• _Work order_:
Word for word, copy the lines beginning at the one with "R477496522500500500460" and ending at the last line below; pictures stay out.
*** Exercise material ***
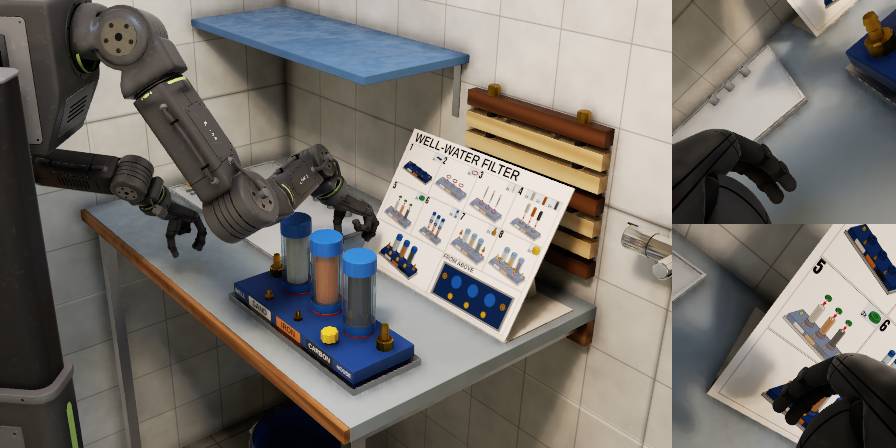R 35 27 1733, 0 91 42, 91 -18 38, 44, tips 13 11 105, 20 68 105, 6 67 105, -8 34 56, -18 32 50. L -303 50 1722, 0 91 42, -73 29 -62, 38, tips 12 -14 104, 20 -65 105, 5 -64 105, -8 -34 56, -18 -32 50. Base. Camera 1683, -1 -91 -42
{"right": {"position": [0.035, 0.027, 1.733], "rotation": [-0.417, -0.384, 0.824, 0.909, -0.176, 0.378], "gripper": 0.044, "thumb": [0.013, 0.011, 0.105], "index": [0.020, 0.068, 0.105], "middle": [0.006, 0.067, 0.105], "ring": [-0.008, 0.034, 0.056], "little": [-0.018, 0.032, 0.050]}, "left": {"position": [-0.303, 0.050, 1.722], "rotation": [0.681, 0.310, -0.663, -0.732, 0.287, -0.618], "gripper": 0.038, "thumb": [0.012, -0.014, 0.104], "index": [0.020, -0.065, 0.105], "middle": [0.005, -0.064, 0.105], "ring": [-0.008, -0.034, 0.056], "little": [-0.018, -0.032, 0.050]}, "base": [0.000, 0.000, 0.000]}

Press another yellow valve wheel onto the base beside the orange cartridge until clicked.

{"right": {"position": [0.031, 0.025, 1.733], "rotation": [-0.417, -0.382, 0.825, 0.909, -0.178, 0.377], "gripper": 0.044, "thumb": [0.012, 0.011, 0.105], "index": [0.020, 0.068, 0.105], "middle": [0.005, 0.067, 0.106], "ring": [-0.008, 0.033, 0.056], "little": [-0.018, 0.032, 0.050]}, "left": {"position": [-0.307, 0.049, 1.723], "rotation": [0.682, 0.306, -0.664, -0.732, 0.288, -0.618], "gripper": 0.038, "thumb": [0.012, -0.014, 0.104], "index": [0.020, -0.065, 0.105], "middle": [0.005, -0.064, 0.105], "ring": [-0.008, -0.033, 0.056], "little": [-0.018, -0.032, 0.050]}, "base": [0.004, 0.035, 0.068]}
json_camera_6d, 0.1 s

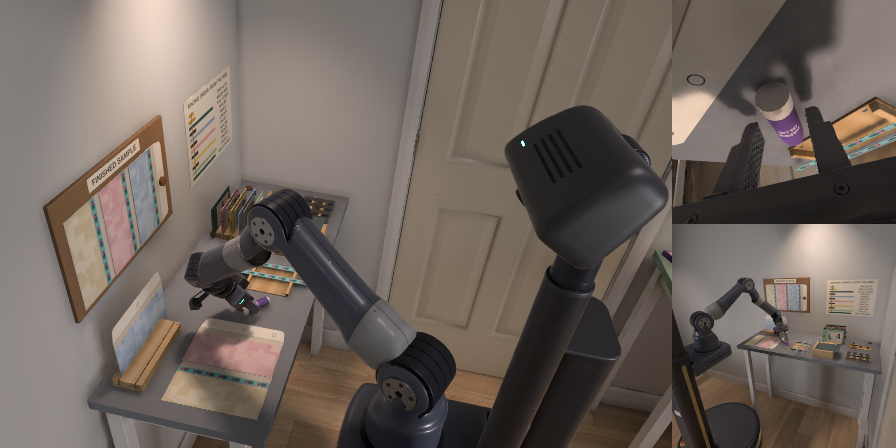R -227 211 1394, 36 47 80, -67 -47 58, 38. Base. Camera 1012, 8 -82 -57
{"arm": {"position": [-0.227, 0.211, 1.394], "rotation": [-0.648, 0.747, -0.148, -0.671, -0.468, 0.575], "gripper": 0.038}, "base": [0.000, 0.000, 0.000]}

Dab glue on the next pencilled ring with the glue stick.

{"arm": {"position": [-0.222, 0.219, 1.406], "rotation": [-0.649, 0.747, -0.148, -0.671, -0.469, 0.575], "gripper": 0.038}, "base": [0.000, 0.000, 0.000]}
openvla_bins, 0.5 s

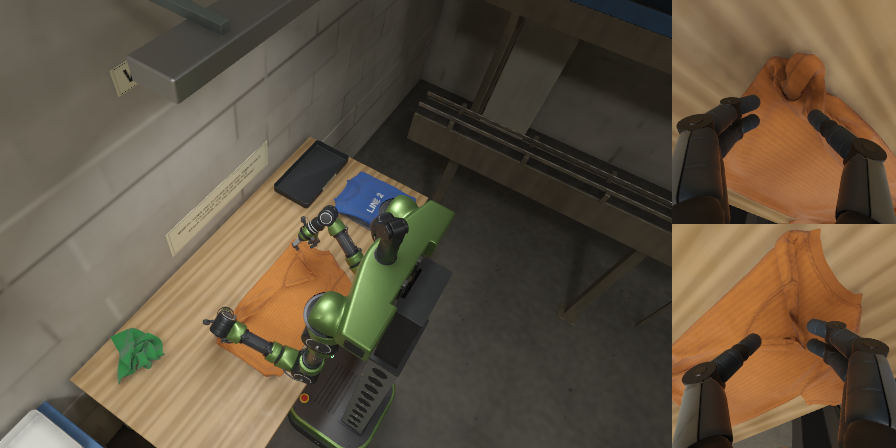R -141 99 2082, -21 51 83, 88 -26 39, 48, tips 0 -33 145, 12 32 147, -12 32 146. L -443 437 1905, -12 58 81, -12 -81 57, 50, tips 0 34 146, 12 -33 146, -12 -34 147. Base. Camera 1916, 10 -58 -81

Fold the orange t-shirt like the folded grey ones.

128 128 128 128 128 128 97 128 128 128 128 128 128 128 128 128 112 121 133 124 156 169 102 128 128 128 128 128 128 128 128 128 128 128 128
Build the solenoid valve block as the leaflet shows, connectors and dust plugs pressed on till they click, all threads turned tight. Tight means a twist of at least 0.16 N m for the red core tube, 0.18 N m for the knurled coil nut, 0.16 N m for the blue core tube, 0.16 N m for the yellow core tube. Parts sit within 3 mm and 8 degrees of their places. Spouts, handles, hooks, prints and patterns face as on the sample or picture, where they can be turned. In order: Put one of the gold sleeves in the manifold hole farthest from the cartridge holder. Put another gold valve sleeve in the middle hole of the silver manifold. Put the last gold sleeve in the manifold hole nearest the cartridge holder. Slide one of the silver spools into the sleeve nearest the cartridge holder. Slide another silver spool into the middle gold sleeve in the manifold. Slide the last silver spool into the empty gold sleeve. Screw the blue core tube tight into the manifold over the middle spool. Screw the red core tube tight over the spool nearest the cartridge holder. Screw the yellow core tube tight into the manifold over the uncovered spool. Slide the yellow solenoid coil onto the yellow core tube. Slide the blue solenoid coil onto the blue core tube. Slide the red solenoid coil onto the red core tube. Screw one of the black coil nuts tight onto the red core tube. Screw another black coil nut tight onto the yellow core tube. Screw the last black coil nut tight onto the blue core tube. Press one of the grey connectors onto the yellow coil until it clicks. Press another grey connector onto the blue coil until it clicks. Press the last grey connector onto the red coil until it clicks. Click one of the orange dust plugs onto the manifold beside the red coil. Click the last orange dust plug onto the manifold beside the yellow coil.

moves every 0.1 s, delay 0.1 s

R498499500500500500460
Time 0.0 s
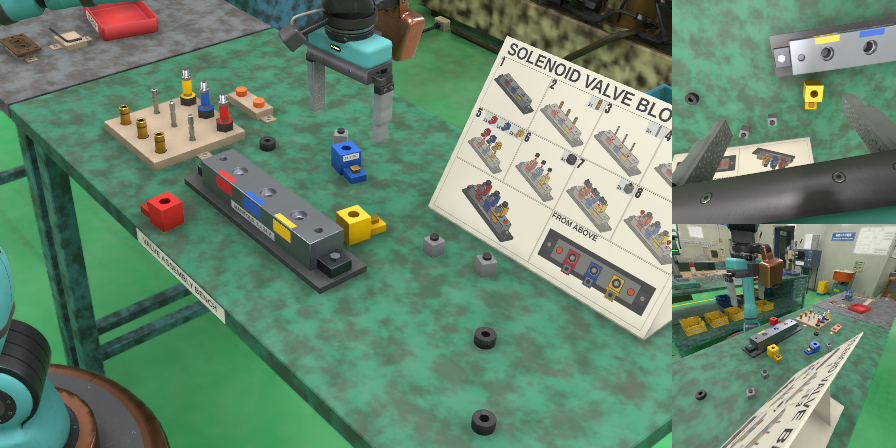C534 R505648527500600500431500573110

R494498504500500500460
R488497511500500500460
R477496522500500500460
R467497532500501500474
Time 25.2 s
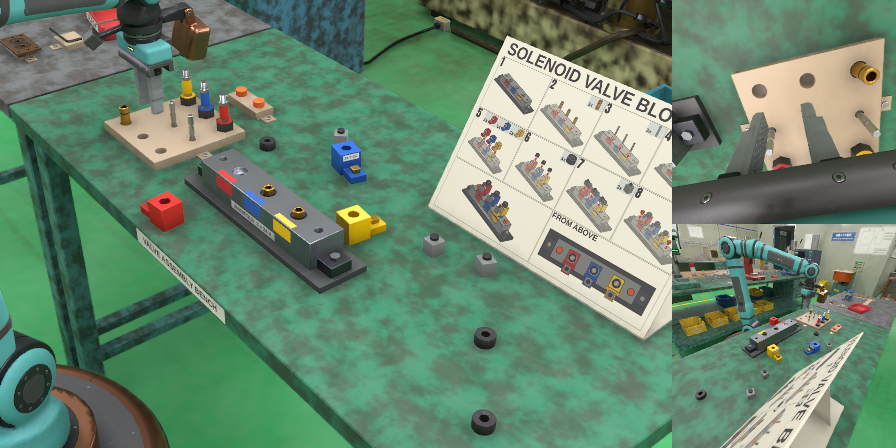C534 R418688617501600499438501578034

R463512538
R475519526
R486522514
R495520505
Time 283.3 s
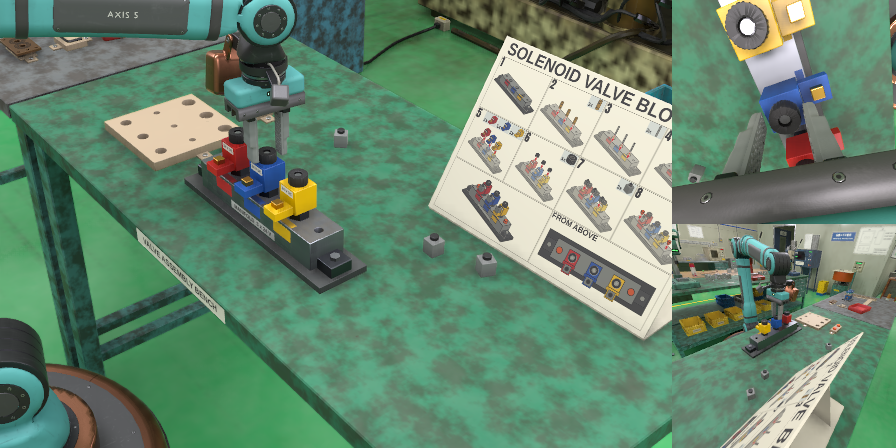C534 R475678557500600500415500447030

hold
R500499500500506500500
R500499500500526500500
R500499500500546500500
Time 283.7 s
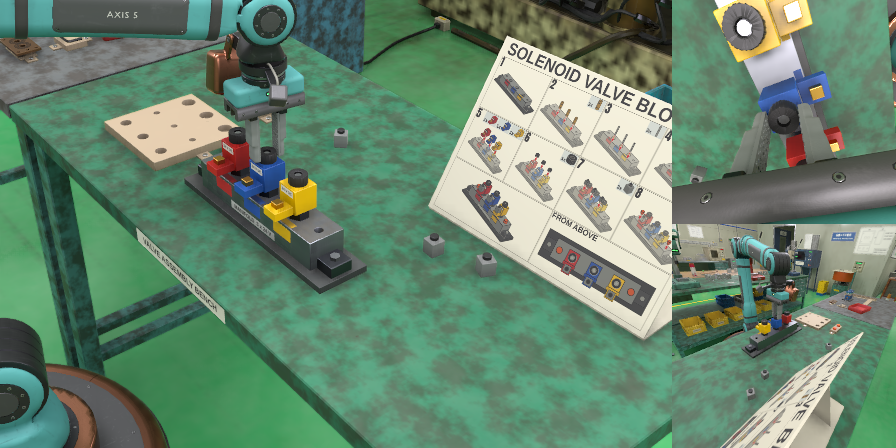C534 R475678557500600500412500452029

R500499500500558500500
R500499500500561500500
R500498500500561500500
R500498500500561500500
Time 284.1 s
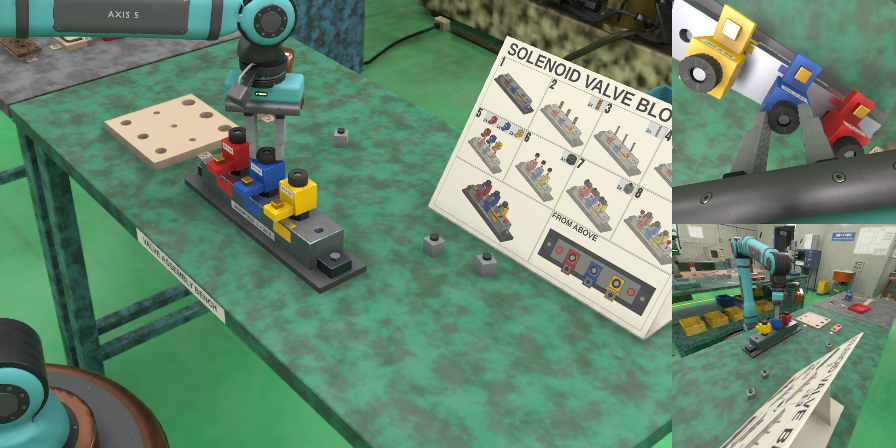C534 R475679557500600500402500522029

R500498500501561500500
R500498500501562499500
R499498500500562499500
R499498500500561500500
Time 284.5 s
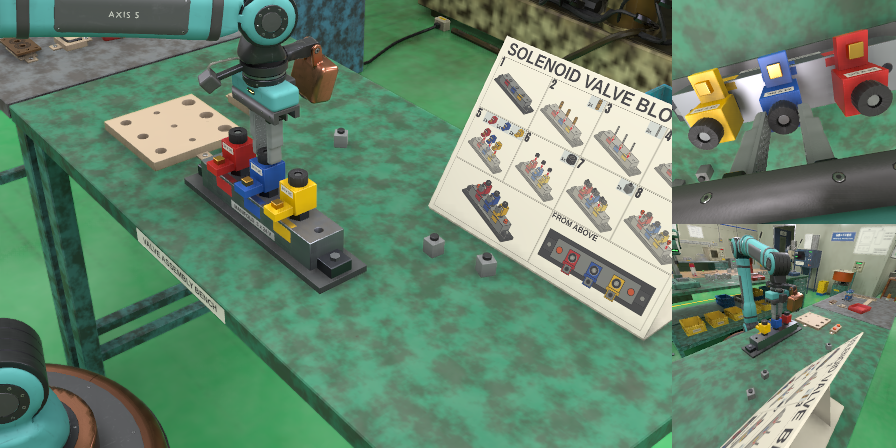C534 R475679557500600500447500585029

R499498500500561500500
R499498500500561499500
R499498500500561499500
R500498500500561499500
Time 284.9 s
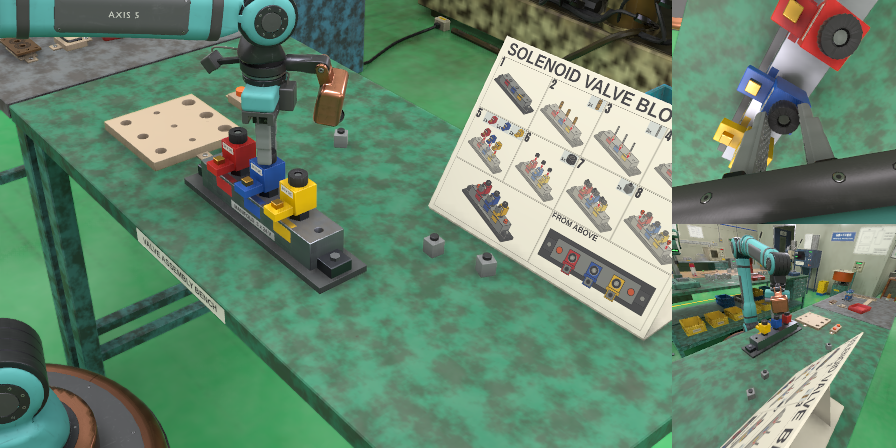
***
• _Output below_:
R477496522500500500460
R467497532500501500474
Time 25.2 s
C534 R418688617501600499438501578034

R463512538
R475519526
R486522514
R495520505
Time 283.3 s
C534 R475678557500600500415500447030

hold
R500499500500506500500
R500499500500526500500
R500499500500546500500
Time 283.7 s
C534 R475678557500600500412500452029

R500499500500558500500
R500499500500561500500
R500498500500561500500
R500498500500561500500
Time 284.1 s
C534 R475679557500600500402500522029

R500498500501561500500
R500498500501562499500
R499498500500562499500
R499498500500561500500
Time 284.5 s
C534 R475679557500600500447500585029

R499498500500561500500
R499498500500561499500
R499498500500561499500
R500498500500561499500
Time 284.9 s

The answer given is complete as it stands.